Absolutely. Look at the SpecINT scores, and Anandtech's own review. Try to commit the entire CPU to one working set and performance tanks. Run a bunch of small VMs with low core counts and performance is much better. Either cache is too small (half the reference Neoverse size) or the interconnect is problematic. Possibly both.

Also, I can imagine game consoles based on ARM hardware with Android. It was called the Ouya:

Ouya - Wikipedia

en.wikipedia.org

A cautionary tale if ever there was one.

Nintendo is using ARM, so ARM is already pretty well-represented in the console world, even if it is an nVidia solution that is really not the best that ARM has to offer. That being said, Nintendo is the only player messing with ARM right now. The entrenched console titans are on x86, and will probably stay there for however long PS5/Xboxwhatever remain current-gen.

soresu · Mar 30, 2020

DrMrLordX said:
Nintendo is using ARM, so ARM is already pretty well-represented in the console world, even if it is an nVidia solution that is really not the best that ARM has to offer. That being said, Nintendo is the only player messing with ARM right now. The entrenched console titans are on x86, and will probably stay there for however long PS5/Xboxwhatever remain current-gen.

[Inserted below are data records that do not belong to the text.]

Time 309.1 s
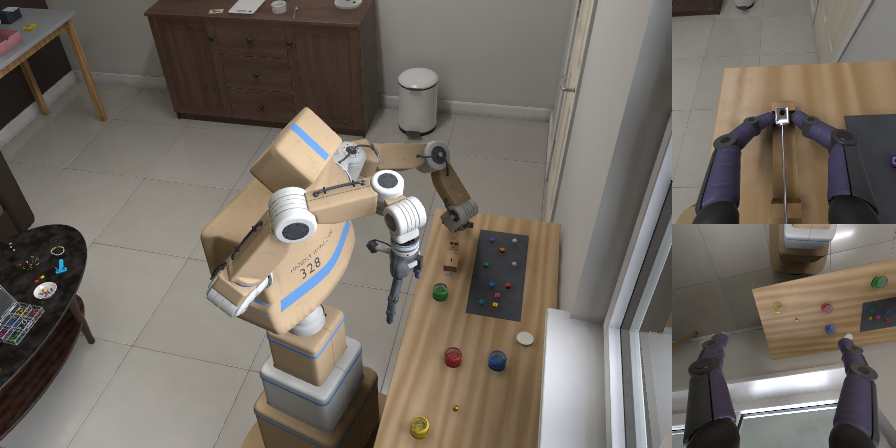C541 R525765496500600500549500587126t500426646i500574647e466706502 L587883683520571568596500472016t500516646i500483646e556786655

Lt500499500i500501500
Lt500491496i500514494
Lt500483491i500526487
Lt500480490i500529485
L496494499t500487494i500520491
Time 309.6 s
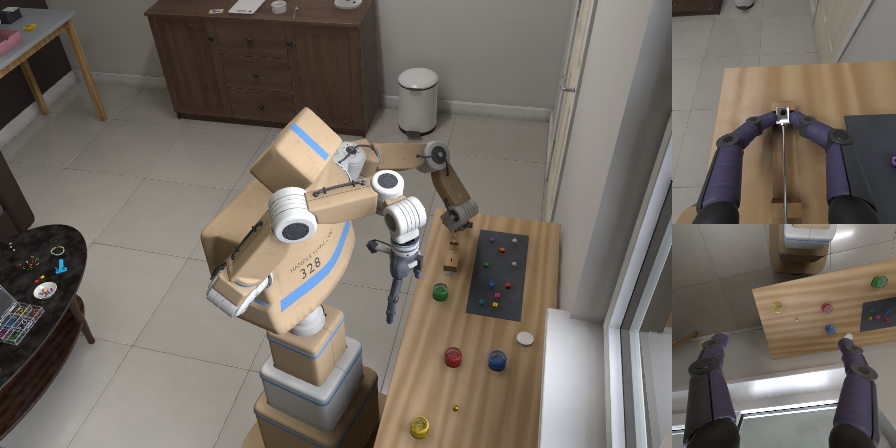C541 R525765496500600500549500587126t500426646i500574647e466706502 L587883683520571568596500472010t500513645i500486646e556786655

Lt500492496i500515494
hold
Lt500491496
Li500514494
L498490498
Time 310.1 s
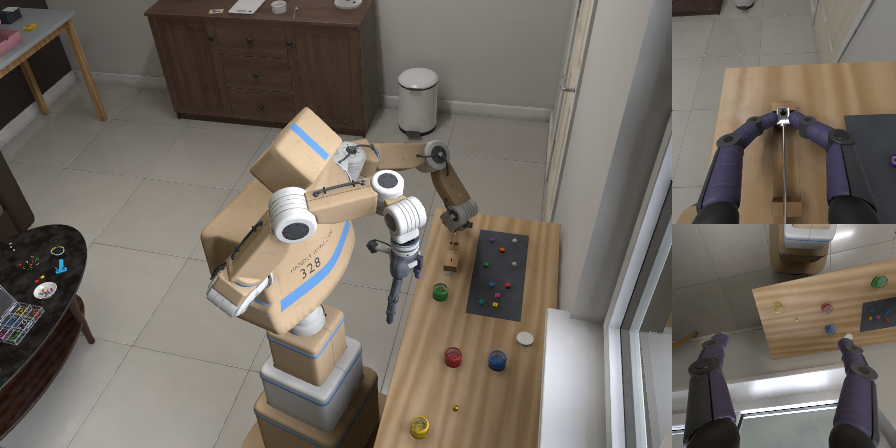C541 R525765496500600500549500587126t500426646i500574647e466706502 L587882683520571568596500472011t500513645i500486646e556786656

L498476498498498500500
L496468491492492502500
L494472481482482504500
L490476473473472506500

I have to admit that while I admire their business acumen, Nintendo have been coming across as increasingly lazy at the hardware design stage of their consoles, a strategy that bit them on their less than secure posterior when nVidia's TX1 was revealed to have hardware level exploits.

Even having said that the Switch is a monster for sales, and likely profit margins too, considering the age of the chip and process + their very slow movement to higher density NAND flash for game cards.

It's a shame that Nintendo won't take that leap anymore.

I would be surprised if there was no market for a near state of the art Switch console - ie at least PS4 lvl gfx power and A76+ CPU, basically a SD 8cx or better.

Sure from a 7 inch screen you won't get much benefit, but in docked mode it would make a clear difference for console and PC ports.

soresu · Mar 30, 2020

Moderators please delete this duplicate post.

soresu · Mar 30, 2020

Moderators please delete this duplicate post.

DrMrLordX · Mar 30, 2020

@soresu

Epic triple post! I'm sure you're having problems with the forums being slow. So am I.

There are some gaming phones out there, and there was the infamous Ouya. Otherwise it's all about software, software, software. If you don't have the titles, what is the point? Switch sales are driven by software. It was interesting to see the Switch get updated hardware with an overclocked, undervolted TX1 that performs better and has better battery life. With an Apple chip the thing could scream. But Apple would make them sell their souls for access to those chips. Not sure how much money Nintendo is saving by using nVidia hardware that is otherwise hard for nVidia to move. NV can offer considerable developer support, which is something you don't get picking a generic ARM solution.

soresu · Mar 31, 2020

DrMrLordX said:
@soresu

Epic triple post! I'm sure you're having problems with the forums being slow. So am I.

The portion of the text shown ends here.